I compiled this with VC++ 2015, using the following command line:

cl -openmp -Qpar -arch:AVX -O2b2 -GL test.cpp

On an AMD A8-7600 this ran in ~.31 seconds.
On an Intel i7 processor, this ran in ~.16 seconds.

Of course, if you have a CPU with a lot more cores, you stand a decent chance of this running quite a bit faster still.

As it stands right now, my code requires VC++ 2015 instead of 2013, but I doubt that it affects performance much. It's mostly just convenience, like using 10'000'000 instead of 10000000 (but I'm not going to install a copy of 2013 on this machine just to figure out exactly what I need to change to accommodate it).
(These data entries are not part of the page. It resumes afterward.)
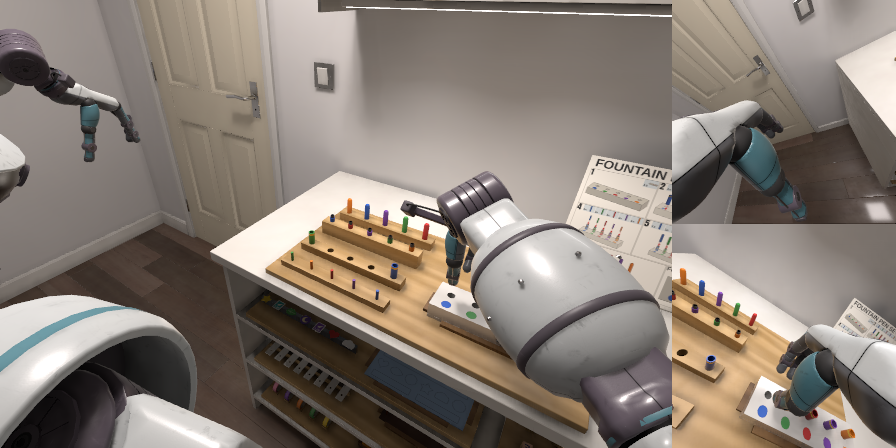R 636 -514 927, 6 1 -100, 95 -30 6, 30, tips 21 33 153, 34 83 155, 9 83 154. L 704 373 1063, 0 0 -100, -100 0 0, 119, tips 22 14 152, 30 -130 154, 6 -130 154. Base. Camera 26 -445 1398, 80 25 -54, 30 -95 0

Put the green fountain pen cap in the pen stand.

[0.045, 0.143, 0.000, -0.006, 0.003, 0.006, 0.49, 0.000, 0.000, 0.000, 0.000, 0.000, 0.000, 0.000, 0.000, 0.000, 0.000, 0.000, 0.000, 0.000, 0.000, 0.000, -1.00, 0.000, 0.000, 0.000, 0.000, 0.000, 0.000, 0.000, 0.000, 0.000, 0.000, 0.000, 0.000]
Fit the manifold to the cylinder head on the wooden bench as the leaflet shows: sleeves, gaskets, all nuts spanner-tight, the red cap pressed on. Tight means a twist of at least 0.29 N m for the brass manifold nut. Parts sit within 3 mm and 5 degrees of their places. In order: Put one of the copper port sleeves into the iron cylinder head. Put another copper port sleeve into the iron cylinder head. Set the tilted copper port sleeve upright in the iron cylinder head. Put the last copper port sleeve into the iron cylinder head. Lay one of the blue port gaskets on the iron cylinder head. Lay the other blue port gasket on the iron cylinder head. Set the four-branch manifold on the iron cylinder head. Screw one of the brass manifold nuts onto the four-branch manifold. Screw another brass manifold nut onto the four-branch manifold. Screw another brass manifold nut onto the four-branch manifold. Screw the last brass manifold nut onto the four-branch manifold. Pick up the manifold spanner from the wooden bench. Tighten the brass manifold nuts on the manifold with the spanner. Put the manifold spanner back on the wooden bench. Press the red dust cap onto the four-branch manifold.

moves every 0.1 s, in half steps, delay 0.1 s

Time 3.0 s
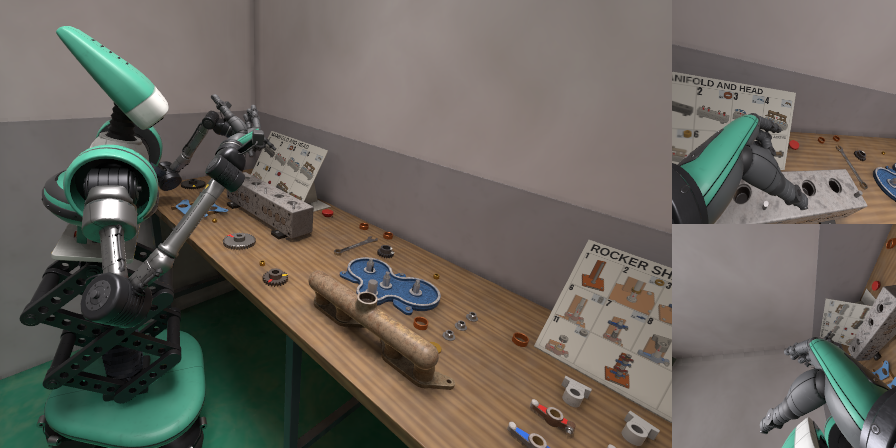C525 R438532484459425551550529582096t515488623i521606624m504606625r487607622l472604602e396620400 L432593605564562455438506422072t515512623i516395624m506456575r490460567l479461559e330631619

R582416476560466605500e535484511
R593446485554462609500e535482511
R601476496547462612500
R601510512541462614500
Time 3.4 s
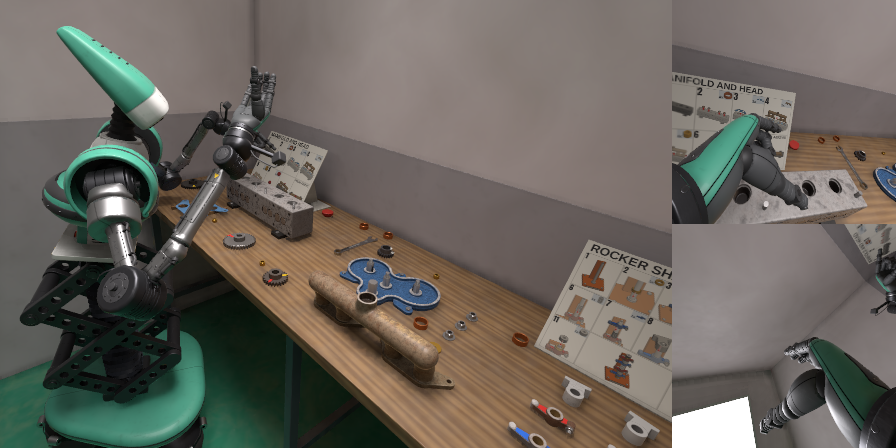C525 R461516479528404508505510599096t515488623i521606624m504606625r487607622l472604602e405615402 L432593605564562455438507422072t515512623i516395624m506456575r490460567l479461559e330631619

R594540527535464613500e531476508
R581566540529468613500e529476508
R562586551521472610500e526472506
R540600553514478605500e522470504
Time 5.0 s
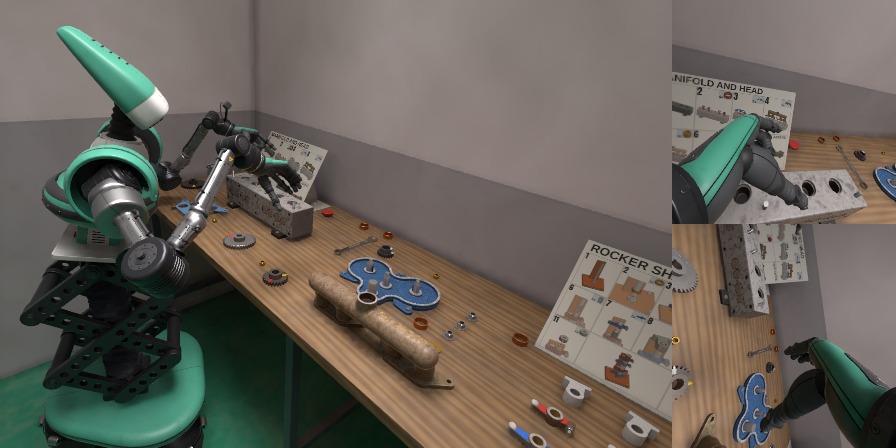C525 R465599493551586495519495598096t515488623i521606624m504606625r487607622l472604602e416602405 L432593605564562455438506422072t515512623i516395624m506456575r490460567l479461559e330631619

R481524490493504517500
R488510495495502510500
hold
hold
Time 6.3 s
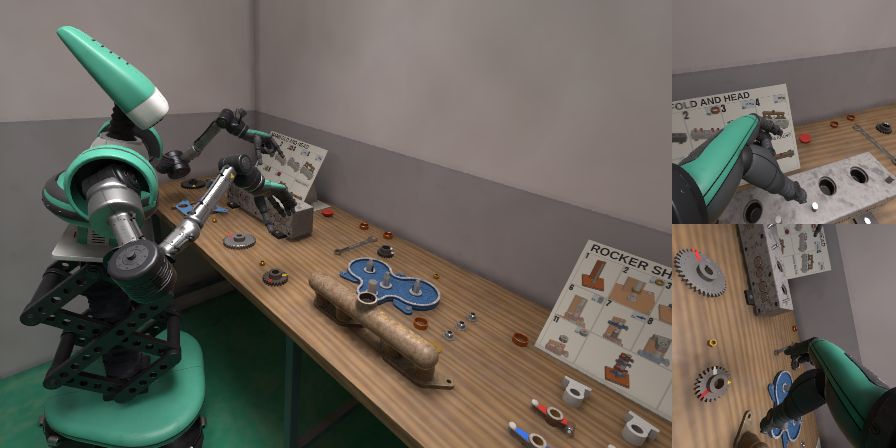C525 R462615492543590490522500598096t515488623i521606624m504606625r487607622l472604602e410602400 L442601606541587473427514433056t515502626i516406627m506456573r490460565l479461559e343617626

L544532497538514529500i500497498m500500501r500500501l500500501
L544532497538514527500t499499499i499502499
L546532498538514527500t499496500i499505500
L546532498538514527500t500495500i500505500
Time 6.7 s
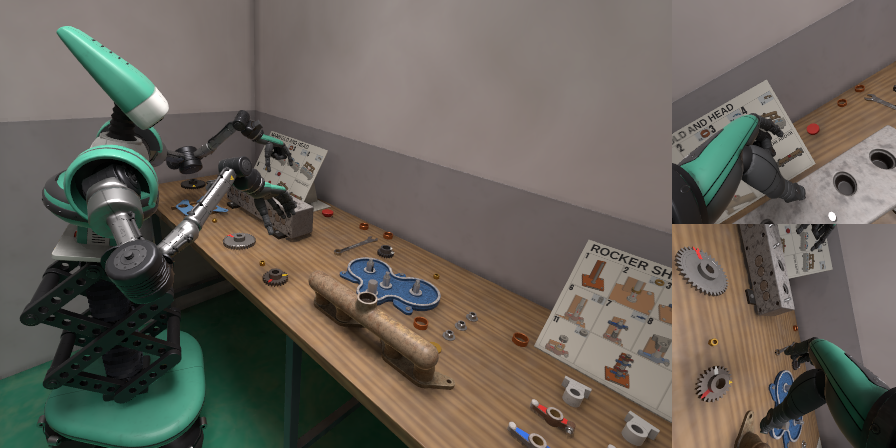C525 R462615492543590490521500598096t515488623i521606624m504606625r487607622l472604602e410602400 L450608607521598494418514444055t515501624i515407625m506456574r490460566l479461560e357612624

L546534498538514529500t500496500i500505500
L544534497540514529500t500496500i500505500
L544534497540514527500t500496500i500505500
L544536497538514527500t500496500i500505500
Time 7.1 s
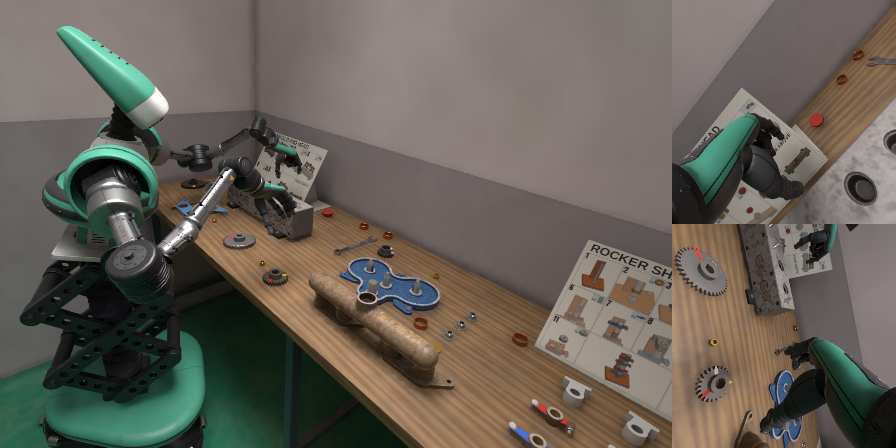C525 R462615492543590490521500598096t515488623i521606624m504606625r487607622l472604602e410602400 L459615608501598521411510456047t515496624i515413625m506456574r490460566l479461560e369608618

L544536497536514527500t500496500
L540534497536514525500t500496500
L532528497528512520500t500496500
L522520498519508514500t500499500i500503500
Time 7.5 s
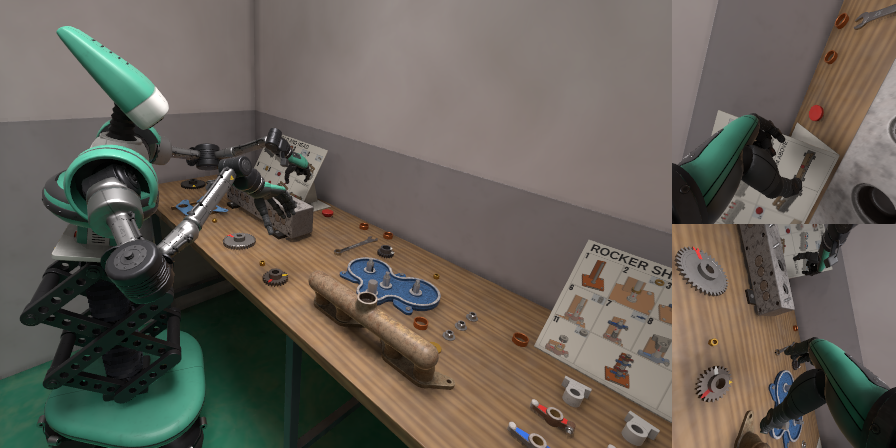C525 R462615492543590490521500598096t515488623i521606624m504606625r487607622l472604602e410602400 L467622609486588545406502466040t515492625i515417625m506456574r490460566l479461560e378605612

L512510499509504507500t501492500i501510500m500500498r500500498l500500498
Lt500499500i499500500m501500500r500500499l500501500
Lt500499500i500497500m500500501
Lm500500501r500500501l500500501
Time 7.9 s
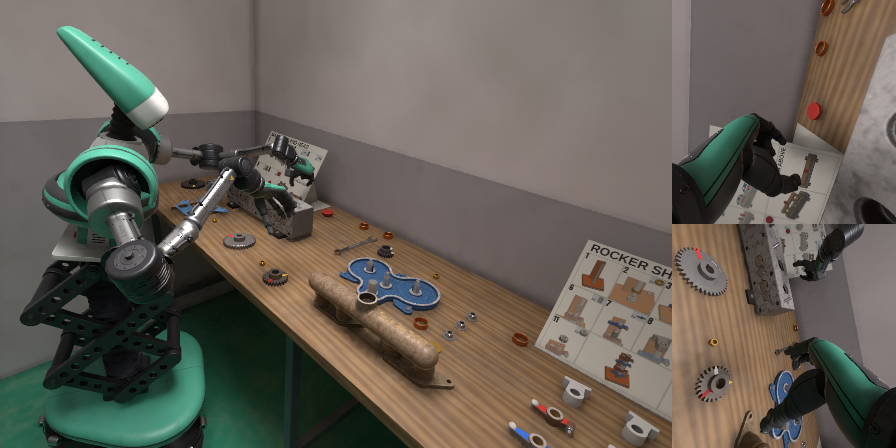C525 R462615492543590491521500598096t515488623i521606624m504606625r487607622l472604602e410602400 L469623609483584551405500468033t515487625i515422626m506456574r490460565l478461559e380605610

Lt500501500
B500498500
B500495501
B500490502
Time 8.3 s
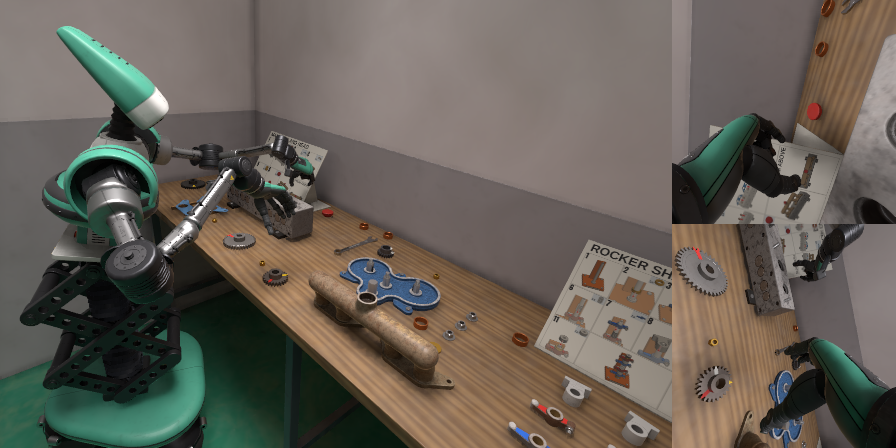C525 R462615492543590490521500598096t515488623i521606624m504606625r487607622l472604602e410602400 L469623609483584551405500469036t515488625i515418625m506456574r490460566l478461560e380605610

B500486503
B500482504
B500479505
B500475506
Also note than on a recent Intel processor, you might (or might not) gain some improvement by changing the arch:AVX to arch:AVX2 instead.

A quick check of single-threaded code indicates that your Box-Muller distribution code may be a tad faster than the standard library's normal distribution code, so switching to a thread-friendly version of that might gain a little more speed (and the optimized version should approximately double that as well).